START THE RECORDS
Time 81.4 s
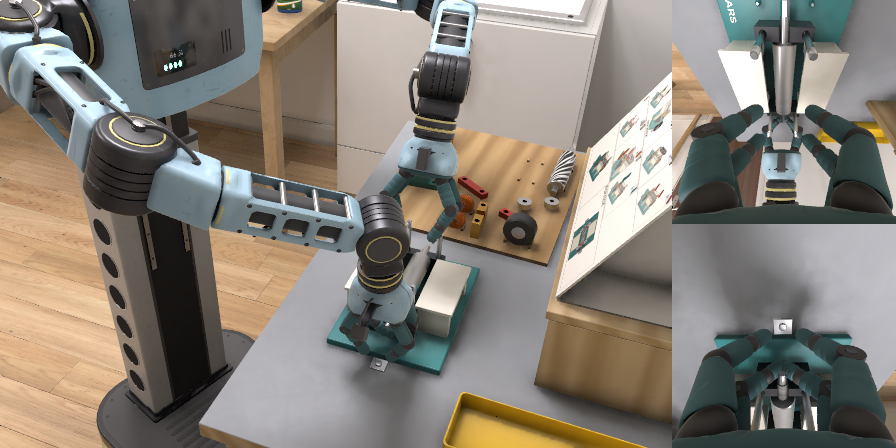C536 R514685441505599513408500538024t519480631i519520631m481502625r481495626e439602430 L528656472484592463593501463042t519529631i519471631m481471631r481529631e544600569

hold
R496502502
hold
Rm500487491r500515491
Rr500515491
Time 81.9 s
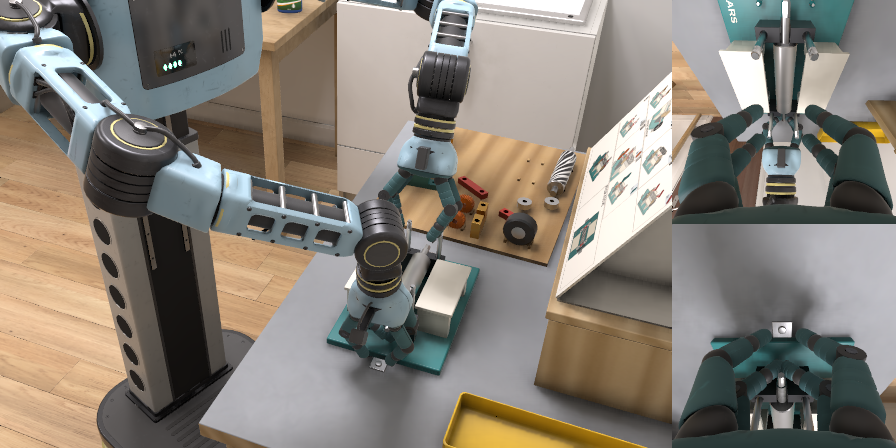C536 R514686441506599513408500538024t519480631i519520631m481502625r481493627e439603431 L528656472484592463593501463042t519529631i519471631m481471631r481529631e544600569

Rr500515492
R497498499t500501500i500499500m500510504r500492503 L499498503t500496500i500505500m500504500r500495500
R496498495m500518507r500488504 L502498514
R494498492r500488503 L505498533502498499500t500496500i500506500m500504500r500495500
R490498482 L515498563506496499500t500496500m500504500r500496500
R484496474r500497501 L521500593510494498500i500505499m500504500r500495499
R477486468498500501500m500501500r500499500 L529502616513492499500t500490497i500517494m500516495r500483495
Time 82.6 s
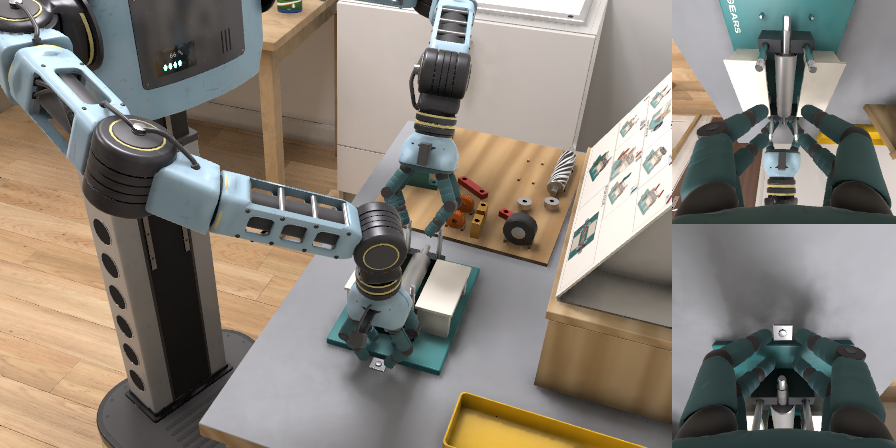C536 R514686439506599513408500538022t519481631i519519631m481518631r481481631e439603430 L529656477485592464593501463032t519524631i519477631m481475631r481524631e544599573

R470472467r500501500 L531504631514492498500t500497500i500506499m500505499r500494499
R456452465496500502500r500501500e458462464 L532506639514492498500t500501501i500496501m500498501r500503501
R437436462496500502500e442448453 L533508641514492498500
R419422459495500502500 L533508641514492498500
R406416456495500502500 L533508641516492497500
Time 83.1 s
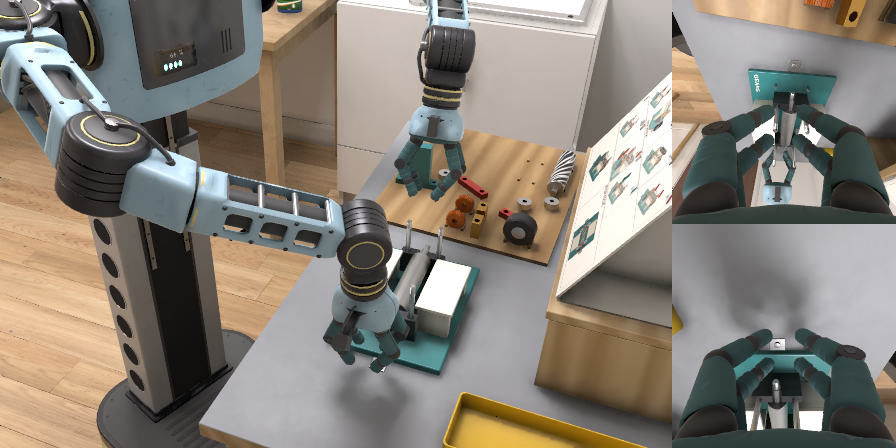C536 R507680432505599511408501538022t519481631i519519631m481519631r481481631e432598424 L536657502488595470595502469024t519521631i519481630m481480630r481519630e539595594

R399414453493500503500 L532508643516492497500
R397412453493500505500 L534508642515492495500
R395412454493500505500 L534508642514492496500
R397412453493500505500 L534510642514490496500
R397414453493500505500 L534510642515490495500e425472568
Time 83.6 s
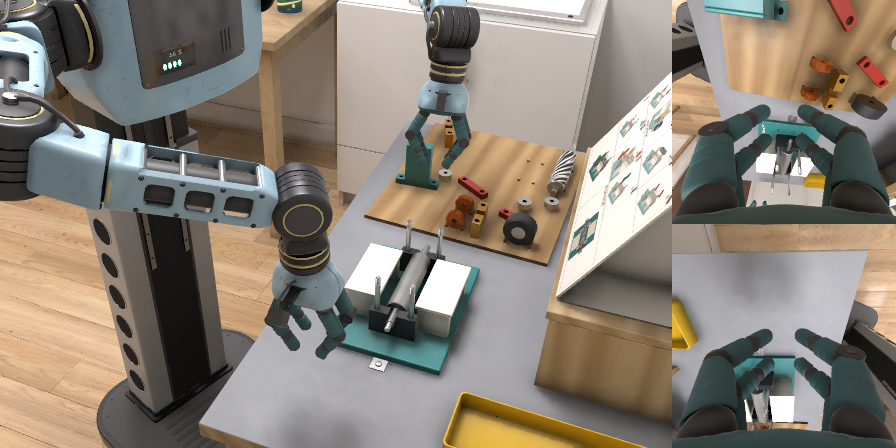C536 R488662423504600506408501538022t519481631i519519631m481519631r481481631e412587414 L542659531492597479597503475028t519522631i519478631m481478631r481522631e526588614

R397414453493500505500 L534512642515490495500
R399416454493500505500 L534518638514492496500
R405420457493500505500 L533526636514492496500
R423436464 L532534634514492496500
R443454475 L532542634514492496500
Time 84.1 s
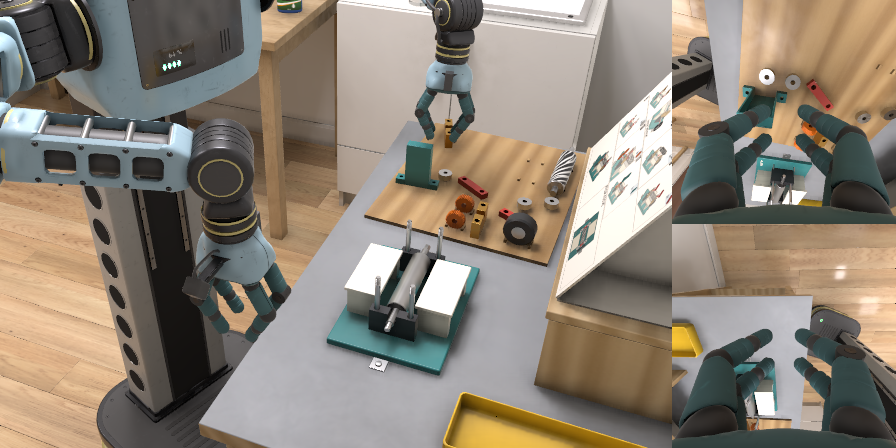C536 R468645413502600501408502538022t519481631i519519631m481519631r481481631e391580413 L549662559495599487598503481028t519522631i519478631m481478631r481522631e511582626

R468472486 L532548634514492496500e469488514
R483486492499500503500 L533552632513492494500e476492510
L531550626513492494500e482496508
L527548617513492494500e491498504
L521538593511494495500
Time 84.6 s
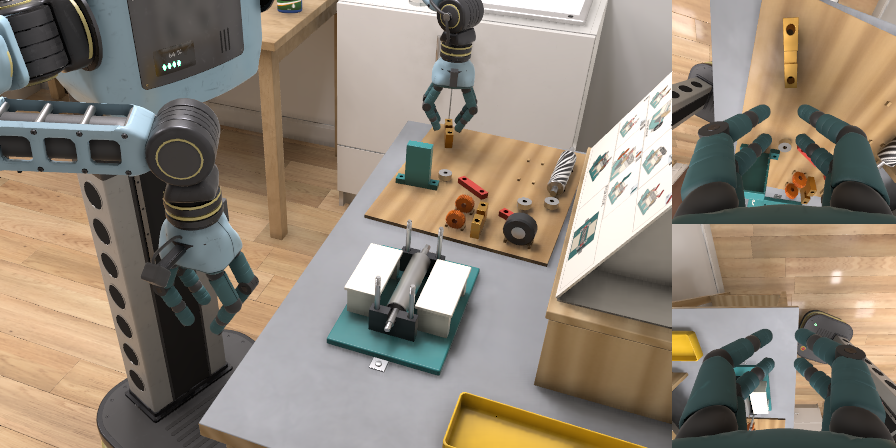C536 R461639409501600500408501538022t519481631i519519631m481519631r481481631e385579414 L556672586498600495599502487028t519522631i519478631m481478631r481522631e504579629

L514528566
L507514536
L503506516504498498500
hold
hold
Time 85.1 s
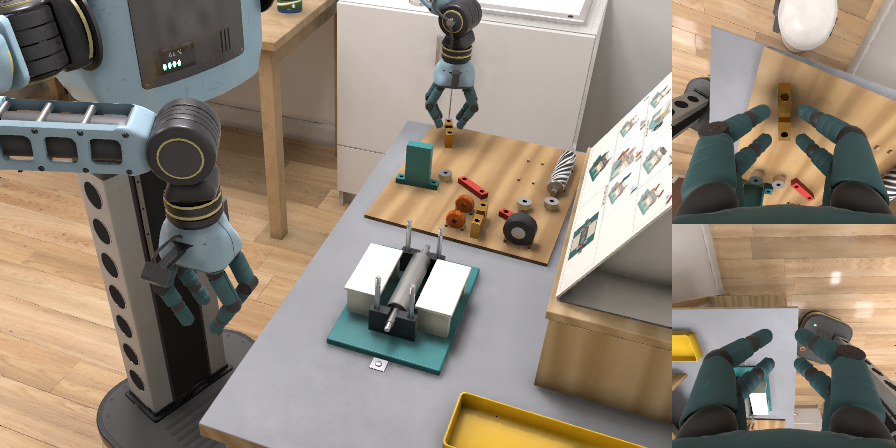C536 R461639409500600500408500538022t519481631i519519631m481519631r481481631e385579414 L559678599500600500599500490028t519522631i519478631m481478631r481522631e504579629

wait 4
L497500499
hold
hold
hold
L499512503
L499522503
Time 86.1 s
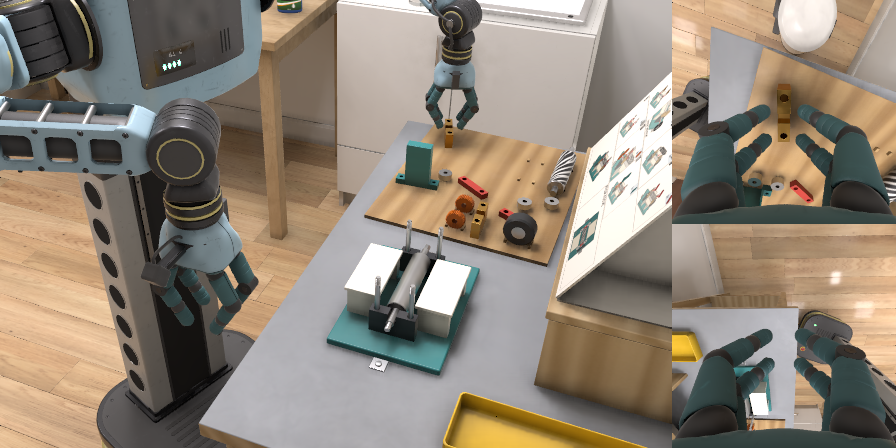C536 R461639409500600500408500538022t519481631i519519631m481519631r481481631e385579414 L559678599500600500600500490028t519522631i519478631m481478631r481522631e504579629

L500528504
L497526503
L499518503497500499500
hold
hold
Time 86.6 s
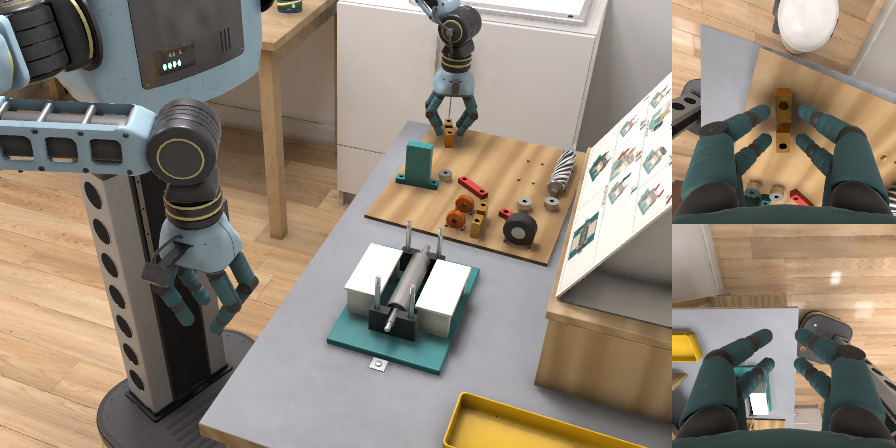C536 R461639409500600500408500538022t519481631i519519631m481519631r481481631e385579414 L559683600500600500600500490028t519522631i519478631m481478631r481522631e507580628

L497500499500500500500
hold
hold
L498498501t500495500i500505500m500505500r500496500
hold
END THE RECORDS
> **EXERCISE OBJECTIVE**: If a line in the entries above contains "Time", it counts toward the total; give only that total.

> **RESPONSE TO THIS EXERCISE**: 10